When the PRO-92 was introduced GRE sold a programming cable that was bundled with Their Scanner Data Manager. The cable allowed programming data to be read from the scanner and also to be written to the scanner when used with suitable software. The schematic of this cable is shown below as part number GE99D-3317. With the introduction of the PRO-96 Radio Shack began selling GRE cables with the part number GE02D-8360, catalog number 20-289. The schematic for this cable is below and a comparison of the two diagrams shows them to be very similar.


GRE GE99D-3317 Scanner Programming Cable


GRE GE02D-8360 Scanner Programming Cable


An analysis of the circuits shows a major design flaw. The op amp is a dual unit with one section used to drive the PC/IF (personal computer interface) jack on the scanner. For the PRO-92 the allowable voltage is 0 - 5 volts while the newer radios, PRO-93, PRO-95, and PRO-96, require a 0 - 3.5 volt input. The diode connected to the op amp output does not allow a positive voltage to be driven from the op amp to the radio. It does allow a low voltage (logic zero) to be sent to the radio. Since the op amp VEE supply is connected to the negative voltage from the serial port, the op amp will attempt to drive the voltage negative. The Schottky diode clamp at the PC/IF output prevents the voltage from going very far negative and effectively shorts the op amp output to ground when it tries to drive a low output voltage. The op amp is rated to put out 15 mA when the output is shorted which is far more than the serial port can provide. Oscilloscope measurements show that the serial port varies from -10 volts to -5 volts in step with the data stream due to the repetitively applied short circuit. The voltage drop across the Schottky diode measures 0.36 volts which corresponds to 15 mA on its V-I curve.

This puts unnecessary stress on the serial port and makes it likely that the weaker serial ports found in laptop computers will be unable to power the cable.
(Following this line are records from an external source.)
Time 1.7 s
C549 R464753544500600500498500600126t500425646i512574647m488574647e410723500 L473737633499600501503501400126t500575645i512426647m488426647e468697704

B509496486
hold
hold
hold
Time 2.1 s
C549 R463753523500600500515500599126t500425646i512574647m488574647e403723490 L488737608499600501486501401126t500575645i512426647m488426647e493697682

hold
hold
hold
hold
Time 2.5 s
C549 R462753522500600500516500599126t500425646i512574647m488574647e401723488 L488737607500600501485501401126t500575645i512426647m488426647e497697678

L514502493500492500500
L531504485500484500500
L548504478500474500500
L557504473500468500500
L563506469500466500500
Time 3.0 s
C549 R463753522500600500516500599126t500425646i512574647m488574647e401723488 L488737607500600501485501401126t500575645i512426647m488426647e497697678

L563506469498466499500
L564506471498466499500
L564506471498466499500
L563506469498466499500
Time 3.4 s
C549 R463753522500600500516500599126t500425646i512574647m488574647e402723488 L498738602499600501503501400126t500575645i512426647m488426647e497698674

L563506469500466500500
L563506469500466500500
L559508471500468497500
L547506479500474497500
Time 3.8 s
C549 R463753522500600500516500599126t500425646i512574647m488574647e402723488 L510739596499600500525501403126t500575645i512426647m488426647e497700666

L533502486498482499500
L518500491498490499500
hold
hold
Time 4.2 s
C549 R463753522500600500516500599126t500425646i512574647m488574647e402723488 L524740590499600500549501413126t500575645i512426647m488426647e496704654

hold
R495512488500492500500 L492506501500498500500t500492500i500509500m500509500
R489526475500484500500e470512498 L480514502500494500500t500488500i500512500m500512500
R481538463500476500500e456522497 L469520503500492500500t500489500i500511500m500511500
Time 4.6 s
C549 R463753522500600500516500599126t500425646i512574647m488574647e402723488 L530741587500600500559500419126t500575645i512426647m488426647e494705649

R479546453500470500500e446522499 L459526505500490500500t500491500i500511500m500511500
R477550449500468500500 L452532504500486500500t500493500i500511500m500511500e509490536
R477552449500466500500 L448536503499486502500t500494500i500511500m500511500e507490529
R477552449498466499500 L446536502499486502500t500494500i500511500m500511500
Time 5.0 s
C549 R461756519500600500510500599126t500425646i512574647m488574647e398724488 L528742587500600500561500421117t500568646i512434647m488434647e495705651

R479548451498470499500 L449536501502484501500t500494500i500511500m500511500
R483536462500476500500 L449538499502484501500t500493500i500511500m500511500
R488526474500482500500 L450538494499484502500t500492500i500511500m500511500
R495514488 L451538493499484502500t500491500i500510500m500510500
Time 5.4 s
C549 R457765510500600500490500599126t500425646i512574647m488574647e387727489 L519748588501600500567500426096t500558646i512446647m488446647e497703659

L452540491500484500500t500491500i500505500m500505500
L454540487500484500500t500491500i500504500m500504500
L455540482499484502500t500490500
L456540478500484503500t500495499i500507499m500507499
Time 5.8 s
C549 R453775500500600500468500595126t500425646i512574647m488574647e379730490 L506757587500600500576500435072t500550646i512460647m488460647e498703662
It would have been far better to replace the op amp driver with a ground referenced transistor to avoid the high circulating current.

A few other comparatively minor concerns were also noted in the circuit analysis. The op amp is rated to drive a 10K Ohm load while the serial port imposes a 4.3K Ohm load. Its output stage is barely able to drive the serial port to full output levels. Bypass capacitors of 0.1uF should be added to the VCC and VEE terminals of the op amp as a matter of standard engineering practice. Finally, the 390K - 100K resistor divider that sets the switching threshold for the upper op amp will allow wide threshold variability in proportion to the serial port voltage from the DTR pin. It would have been better to use a pair of forward biased diodes to set the threshold for better stability.

The poor performance of the GRE cables was unexpected and their usage is not recommended. Better results can be had by constructing a cable from plans available on the internet or by buying a third party cable designed for the PRO- series scanners.